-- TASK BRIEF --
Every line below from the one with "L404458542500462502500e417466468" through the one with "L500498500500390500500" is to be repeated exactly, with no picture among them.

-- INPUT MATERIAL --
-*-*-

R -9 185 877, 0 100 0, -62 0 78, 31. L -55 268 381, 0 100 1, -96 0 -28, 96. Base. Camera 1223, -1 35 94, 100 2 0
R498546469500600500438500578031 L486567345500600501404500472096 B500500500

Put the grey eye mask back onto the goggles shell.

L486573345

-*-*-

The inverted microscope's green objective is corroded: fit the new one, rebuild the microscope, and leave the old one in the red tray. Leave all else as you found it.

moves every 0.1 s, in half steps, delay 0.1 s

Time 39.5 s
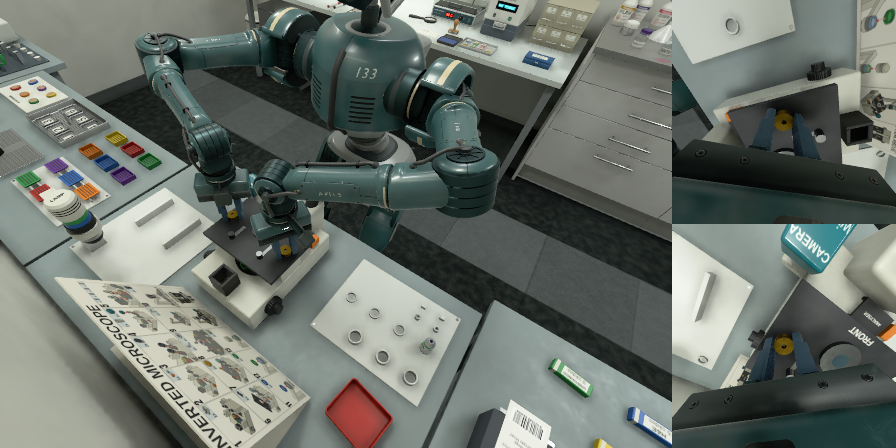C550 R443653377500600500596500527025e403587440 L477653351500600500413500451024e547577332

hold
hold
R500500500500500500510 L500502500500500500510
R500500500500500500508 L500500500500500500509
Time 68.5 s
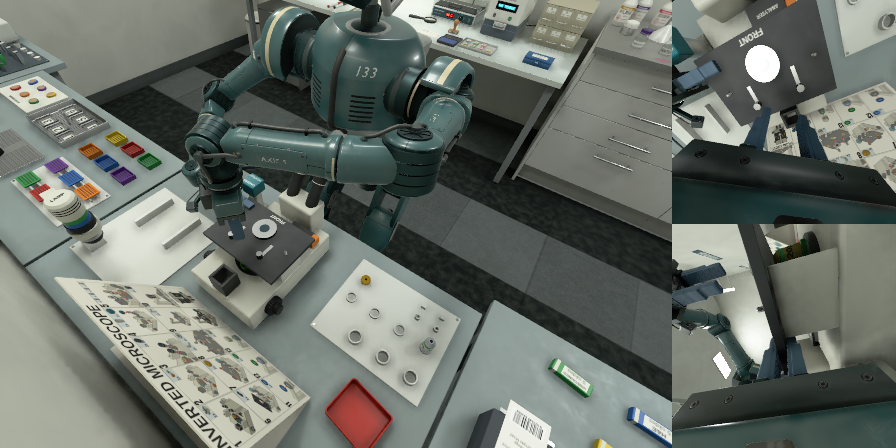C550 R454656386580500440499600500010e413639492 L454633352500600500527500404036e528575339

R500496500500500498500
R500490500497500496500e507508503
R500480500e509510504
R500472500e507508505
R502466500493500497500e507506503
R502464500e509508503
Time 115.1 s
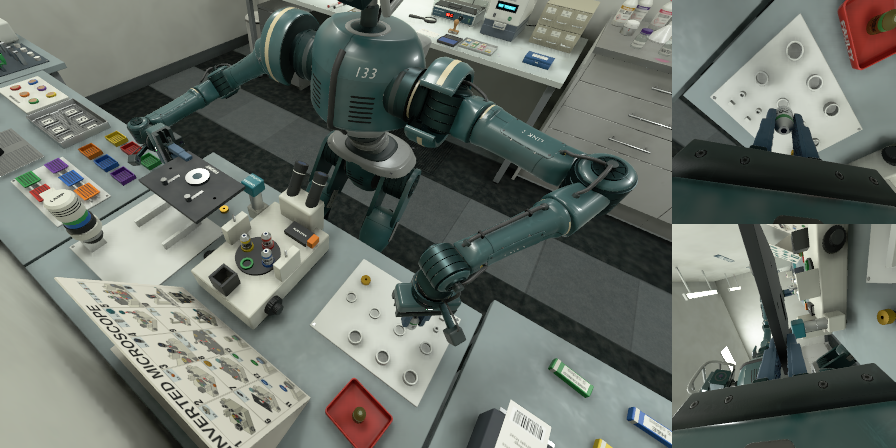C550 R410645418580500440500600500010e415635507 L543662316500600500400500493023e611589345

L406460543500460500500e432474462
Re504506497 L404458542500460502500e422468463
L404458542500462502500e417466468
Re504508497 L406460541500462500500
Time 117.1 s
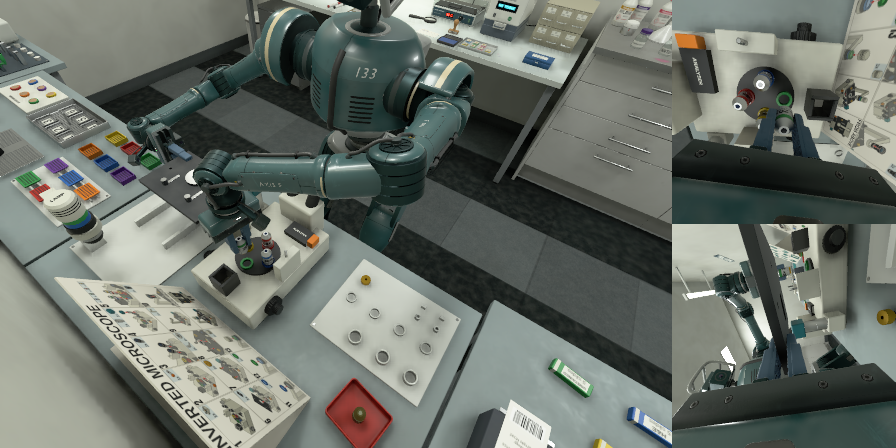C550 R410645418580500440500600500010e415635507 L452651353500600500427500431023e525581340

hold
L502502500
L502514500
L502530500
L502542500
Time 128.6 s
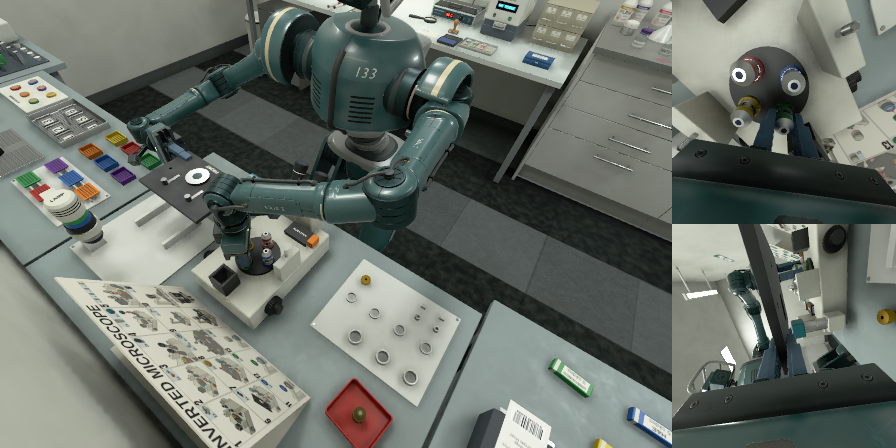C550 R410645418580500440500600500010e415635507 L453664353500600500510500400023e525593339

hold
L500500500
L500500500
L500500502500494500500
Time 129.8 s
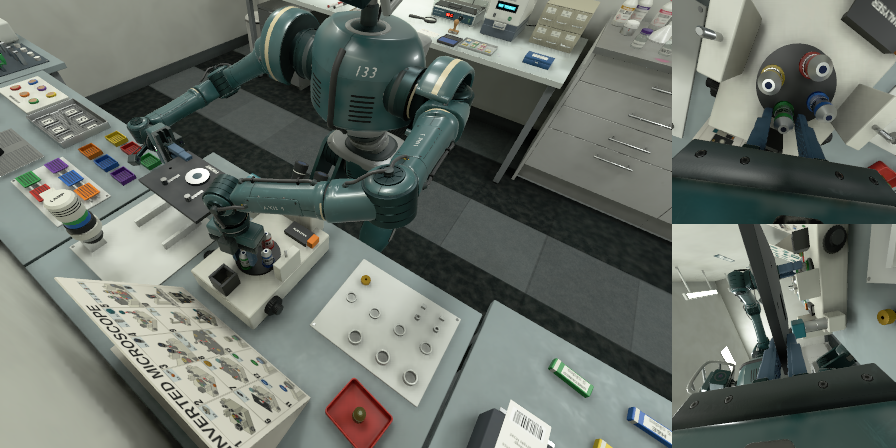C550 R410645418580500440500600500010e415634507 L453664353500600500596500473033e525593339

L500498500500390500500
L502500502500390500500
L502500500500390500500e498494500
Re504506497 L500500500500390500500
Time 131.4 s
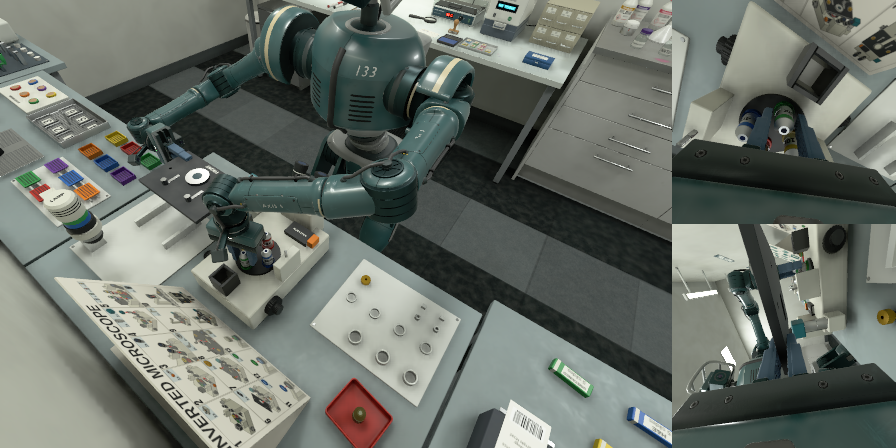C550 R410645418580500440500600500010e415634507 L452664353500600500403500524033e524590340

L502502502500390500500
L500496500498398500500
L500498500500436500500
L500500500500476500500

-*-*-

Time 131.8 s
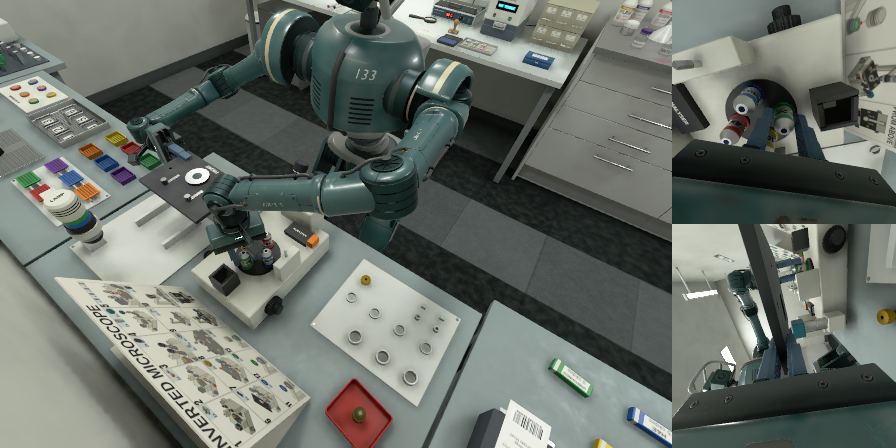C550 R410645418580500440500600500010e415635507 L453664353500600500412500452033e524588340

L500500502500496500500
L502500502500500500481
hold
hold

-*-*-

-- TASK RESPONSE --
L404458542500462502500e417466468
Re504508497 L406460541500462500500
Time 117.1 s
C550 R410645418580500440500600500010e415635507 L452651353500600500427500431023e525581340

hold
L502502500
L502514500
L502530500
L502542500
Time 128.6 s
C550 R410645418580500440500600500010e415635507 L453664353500600500510500400023e525593339

hold
L500500500
L500500500
L500500502500494500500
Time 129.8 s
C550 R410645418580500440500600500010e415634507 L453664353500600500596500473033e525593339

L500498500500390500500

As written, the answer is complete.